CACTI: Leveraging Copy Masking and Contextual Information to Improve Tabular Data Imputation
This work addresses data quality issues in tabular datasets for data scientists and analysts, offering incremental improvements by integrating missingness patterns and contextual cues.
The paper tackles the problem of imputing missing values in tabular data by introducing CACTI, a masked autoencoding approach that uses copy masking and contextual information, achieving an average R^2 gain of 7.8% over state-of-the-art methods across various missingness conditions.

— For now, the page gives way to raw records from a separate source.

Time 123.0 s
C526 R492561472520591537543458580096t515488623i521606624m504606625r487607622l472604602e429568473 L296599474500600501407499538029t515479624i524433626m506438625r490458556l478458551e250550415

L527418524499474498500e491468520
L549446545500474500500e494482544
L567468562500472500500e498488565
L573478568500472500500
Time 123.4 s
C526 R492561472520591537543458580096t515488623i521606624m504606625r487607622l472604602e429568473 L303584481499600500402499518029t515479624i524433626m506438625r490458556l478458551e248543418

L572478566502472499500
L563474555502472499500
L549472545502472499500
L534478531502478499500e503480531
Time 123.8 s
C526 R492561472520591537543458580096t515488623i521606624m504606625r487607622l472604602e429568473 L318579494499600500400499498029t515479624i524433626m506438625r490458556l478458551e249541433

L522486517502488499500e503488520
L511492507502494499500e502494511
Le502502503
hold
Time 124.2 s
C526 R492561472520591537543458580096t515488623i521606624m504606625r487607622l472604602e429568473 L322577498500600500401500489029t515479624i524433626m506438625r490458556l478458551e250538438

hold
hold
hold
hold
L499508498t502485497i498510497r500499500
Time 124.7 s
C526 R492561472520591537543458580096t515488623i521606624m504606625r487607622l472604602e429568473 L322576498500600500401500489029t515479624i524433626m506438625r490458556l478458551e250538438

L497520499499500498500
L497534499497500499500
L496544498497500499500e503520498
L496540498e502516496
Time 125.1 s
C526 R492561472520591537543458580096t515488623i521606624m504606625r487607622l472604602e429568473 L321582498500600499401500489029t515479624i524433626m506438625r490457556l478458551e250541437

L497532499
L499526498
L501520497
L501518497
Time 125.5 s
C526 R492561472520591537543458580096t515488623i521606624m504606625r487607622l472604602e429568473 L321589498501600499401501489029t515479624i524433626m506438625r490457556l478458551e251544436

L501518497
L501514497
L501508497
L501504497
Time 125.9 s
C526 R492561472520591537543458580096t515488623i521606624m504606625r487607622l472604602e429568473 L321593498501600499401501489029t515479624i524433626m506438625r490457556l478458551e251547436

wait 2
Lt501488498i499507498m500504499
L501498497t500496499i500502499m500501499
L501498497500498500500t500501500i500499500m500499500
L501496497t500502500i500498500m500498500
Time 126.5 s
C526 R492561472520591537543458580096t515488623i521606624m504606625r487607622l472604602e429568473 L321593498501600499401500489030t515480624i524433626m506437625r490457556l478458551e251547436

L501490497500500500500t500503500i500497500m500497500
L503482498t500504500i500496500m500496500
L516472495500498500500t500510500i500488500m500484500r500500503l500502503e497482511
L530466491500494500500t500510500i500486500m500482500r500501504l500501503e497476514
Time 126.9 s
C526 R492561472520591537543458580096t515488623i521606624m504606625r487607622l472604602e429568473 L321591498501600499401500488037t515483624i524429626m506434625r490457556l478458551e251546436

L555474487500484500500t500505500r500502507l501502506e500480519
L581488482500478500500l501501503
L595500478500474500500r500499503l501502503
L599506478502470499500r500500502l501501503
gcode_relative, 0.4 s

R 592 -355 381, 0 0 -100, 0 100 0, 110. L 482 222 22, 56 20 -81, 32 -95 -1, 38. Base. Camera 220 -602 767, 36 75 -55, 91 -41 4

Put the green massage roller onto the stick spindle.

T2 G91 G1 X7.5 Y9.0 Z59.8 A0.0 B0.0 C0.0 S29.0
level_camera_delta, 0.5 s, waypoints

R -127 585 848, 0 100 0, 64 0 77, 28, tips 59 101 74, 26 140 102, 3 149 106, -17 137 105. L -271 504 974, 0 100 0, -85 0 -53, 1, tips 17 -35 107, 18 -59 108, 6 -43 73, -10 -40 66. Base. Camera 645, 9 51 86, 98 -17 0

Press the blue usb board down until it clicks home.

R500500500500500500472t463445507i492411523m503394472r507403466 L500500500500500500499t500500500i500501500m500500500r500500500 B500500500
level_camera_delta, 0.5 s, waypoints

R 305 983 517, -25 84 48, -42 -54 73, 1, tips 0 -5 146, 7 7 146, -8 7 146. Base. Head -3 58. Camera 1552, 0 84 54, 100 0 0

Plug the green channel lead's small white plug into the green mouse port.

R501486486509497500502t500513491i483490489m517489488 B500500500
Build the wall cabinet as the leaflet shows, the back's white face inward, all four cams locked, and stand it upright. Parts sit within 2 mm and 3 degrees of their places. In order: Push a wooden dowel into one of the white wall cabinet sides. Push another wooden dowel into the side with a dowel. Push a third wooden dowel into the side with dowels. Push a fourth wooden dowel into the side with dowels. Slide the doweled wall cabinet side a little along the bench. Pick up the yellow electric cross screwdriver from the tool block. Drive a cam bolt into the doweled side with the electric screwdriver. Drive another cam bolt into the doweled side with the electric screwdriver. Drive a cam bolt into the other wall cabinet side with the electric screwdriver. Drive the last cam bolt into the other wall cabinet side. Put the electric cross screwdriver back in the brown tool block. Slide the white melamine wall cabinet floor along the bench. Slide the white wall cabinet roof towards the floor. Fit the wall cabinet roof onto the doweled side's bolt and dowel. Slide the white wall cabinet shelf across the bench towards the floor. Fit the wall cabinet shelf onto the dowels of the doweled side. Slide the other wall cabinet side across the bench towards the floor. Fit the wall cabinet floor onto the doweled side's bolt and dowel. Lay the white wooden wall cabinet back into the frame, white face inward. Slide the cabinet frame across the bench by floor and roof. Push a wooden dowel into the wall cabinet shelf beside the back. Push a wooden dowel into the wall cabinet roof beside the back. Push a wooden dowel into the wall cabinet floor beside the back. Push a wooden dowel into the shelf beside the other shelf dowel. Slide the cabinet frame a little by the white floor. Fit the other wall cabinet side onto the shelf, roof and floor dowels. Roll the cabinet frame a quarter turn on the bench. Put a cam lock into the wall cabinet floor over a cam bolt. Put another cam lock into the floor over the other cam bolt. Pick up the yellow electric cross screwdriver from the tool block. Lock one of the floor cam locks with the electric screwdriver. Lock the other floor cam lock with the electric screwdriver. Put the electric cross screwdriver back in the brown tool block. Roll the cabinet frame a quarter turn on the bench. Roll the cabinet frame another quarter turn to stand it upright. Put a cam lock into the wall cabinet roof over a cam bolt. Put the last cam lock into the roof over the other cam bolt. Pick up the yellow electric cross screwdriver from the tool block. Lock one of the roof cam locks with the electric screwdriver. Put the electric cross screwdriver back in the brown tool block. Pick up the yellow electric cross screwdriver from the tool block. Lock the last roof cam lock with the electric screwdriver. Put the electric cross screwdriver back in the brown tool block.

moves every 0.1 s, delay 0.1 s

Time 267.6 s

We present CACTI, a masked autoencoding approach for imputing tabular data that leverages the structure in missingness patterns and contextual information. Our approach employs a novel median truncated copy masking training strategy that encourages the model to learn from empirical patterns of missingness while incorporating semantic relationships between features - captured by column names and text descriptions - to better represent feature dependence. These dual sources of inductive bias enable CACTI to outperform state-of-the-art methods - an average $R^2$ gain of 7.8% over the next best method (13.4%, 6.1%, and 5.3% under missing not at random, at random and completely at random, respectively) - across a diverse range of datasets and missingness conditions. Our results highlight the value of leveraging dataset-specific contextual information and missingness patterns to enhance imputation performance.